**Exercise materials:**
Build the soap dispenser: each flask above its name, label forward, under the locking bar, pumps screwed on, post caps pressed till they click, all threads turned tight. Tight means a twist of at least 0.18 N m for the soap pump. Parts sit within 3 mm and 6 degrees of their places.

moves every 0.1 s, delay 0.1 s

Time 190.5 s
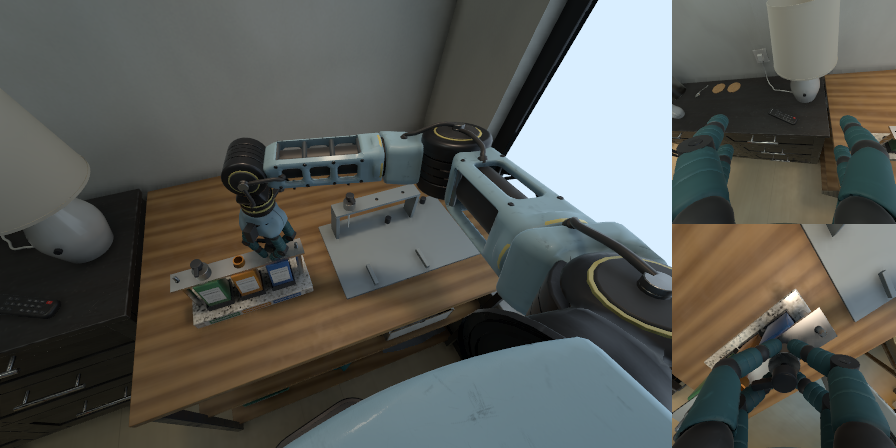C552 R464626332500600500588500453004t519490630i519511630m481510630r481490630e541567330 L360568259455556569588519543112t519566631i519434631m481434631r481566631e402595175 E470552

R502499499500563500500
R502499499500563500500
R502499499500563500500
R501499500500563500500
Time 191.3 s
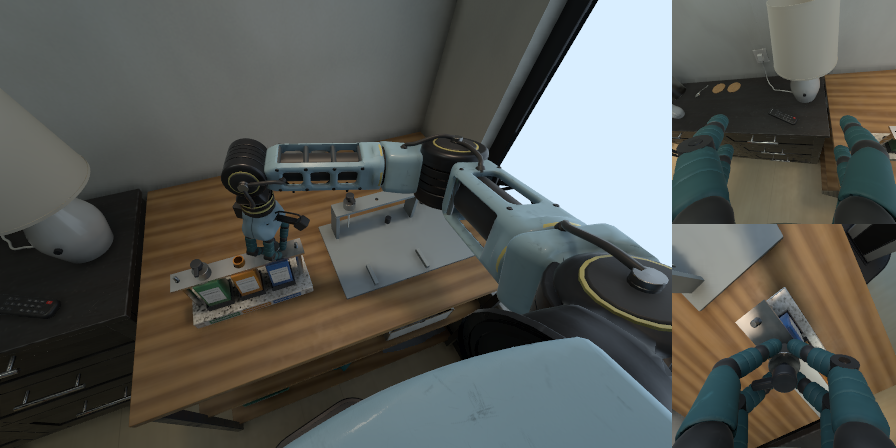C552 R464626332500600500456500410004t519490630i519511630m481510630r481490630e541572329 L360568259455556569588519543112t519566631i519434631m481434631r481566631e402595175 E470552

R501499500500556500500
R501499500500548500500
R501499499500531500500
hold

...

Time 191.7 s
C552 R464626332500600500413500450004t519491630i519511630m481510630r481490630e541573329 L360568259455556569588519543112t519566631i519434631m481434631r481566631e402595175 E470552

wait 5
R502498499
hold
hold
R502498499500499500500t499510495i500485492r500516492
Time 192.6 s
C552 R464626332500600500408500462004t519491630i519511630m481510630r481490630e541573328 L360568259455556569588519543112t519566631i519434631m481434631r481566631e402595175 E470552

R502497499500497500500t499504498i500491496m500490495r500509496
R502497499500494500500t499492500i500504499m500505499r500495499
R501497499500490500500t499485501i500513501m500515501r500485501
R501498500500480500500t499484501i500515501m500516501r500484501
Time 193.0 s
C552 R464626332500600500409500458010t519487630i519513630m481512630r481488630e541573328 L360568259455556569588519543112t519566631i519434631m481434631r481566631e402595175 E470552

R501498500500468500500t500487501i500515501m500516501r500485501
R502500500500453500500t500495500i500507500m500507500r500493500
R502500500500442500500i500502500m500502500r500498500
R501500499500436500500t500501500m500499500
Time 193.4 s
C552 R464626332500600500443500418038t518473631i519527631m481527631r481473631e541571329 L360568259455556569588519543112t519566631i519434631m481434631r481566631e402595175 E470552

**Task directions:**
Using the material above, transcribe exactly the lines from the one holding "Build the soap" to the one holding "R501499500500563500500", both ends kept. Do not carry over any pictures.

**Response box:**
Build the soap dispenser: each flask above its name, label forward, under the locking bar, pumps screwed on, post caps pressed till they click, all threads turned tight. Tight means a twist of at least 0.18 N m for the soap pump. Parts sit within 3 mm and 6 degrees of their places.

moves every 0.1 s, delay 0.1 s

Time 190.5 s
C552 R464626332500600500588500453004t519490630i519511630m481510630r481490630e541567330 L360568259455556569588519543112t519566631i519434631m481434631r481566631e402595175 E470552

R502499499500563500500
R502499499500563500500
R502499499500563500500
R501499500500563500500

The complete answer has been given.